– Покатим мы, – усмехнулась Наталья, добродушно закругляя разговор и запрягая себя и русых помощников в повозку.
Но Михаил задержал ее вопросом: «Иван-то как?» И не хотел, чтобы двусмысленно получилось, а все равно в подтексте звучало: «Не пьет?»
– Ничего Иван. Слава Богу! – коротко и настороженно отозвалась Наталья, словно побаивалась: не сглазили бы мужа. Однако поговорить о нем все же решилась и после нескольких фраз даже приоткрыла – голосом потише – тайну: – Я той бабе, которая его закодировала, каждый раз, как в церкви бываю, свечку ставлю. Хоть, может, она и веры чужой. Кабы не она, не знамо, как бы мы с четырьмя детями перебивались. Разве стали бы держать Ивана в мастерской пьющим? Кругом сокращения, безработные... Я не знаю, как у вас в городе, а у нас в поселке не житье становится, а мытарство. Люди отруби едят, свеклу с хранилища воруют. Старухи говорят, в войну легче жилось. Пусть голоднее, но легче: народ-то дружней был. А теперь каждый поодиночке бьется... А случись: Иван без работы, – горе! Я каждый вечер сижу и боюсь. Жду его с работы и боюсь. Вдруг начнет? А увижу, что он трезвый идет, петь охота... – Она улыбнулась, открытая и еcтественная в своей бабьей радости. – Теперь, Михаил, у меня одна задача, чтоб Ивана на второй срок к этой гипнотизерше отправить. Поедет ли вот?

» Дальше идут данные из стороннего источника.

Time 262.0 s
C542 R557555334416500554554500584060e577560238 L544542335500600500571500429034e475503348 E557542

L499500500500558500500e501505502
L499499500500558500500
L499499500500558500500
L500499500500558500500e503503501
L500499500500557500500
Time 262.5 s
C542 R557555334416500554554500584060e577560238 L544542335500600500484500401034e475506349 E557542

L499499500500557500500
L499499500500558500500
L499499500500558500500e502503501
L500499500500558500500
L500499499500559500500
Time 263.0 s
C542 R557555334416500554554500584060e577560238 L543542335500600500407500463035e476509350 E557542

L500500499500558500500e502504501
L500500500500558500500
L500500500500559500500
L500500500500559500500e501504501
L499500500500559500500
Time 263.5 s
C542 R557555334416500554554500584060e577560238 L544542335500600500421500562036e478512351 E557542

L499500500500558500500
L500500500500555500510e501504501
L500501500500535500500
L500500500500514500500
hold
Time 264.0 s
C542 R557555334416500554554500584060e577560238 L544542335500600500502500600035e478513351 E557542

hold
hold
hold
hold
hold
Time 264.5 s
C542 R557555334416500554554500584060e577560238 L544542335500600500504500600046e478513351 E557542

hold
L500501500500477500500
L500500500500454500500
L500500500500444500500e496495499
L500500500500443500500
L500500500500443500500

Михаил дружески успокоил, что Иван, пожив теперь «без водочного одурмана», согласится и на другой срок «на гипнотизершу».
Уходя от пруда, Михаил несколько раз оборачивался на Наталью, наблюдал, как она со своими младшими, сыном и дочуркой, тащит горку поклажи. А потеряв их из виду, он представил, как Наталья, склонясь на мостках, будет полоскать белье, дергать его туда-сюда, выкручивать, отжимая, встряхивать и браться за следующее, – на большую семью. А потом, наработавшись, она распрямится в полный рост – аж до хруста в пояснице, – оботрет пот с лица, приструнит детишек за баловство и брызганье и, вздохнув, улыбнется, глядя на утекающую из-под ног золотую рябь воды, на которой разлито солнце... Да, может, и неспроста появилась у него, у Михаила, эта странная уверенность, что Наталье в жизни наверняка повезет: есть в ней истинный устой и ясность, и достоинство в ней и простота, как у березы в поле, как у свечи пред иконой Богоматери, как у звезды в прозрачном полуночном небе.
Возвратясь с бесплодной рыбалки, Михаил весь день прослонялся по дому, по двору, по огороду, и ни к чему не мог приложить руки, курил, бездельничал, о чем-то рассеянно думал, а с матерью разговаривал ласковее и теплее обыкновенного, хотел ее потешить, окрасить ее старушечью одинокую вдовью жизнь.
Но давненько это уже было. Нынче вон уже осень. Опять осень! Следующая, очередная.
И все же нет! Нет! Мало забывается человеком: все на нем – след, все – отметина, все – отпечаток!
Осень выдалась яркая, сухая, и на пересадочной станции, куда Михаил только что прибыл с электричкой из города и откуда отбывать ему с теплушкой до родной стороны, его радовало обилие солнечного блеска на стеклах станционного здания, ровная, густая, не оборванная дождем и ветром желтизна придорожных тополей, до цыганской смуглоты загорелое лицо пастушонка, который шумно гнал через переезд маленькое козье стадо.
Теплушка уже стояла на станции, готовая к посадке, с открытыми дверями, но до отправления ей – больше часа. Теплушка совершала челночные рейсы – туда и оттуда – и недавно пришла из Рубежницы; Михаил уже успел кивнуть головой нескольким знакомым; здесь, на этой узловой станции, всегда происходила встреча-разлука едущих в поселок и уезжающих из него.
Чтобы до отправления не томиться в вагонной духоте, Михаил обогнул вокзальчик и по песчаной тропке пошел к близкому березняку: посидеть в тени на траве, прислонясь к белому стволу, переждать время. Тут, на опушке этой березовой рощицы, уже расположилось несколько человек, тоже из ожидающих своих рейсов пассажиров: кто сидел небольшой компанией, кто – поодиночке. Проходя мимо одного из таких, взгляд Михаила будто что-то цапнуло – абсолютно незабвенное, резкое, хотя, в сущности, пустяк-пустяком.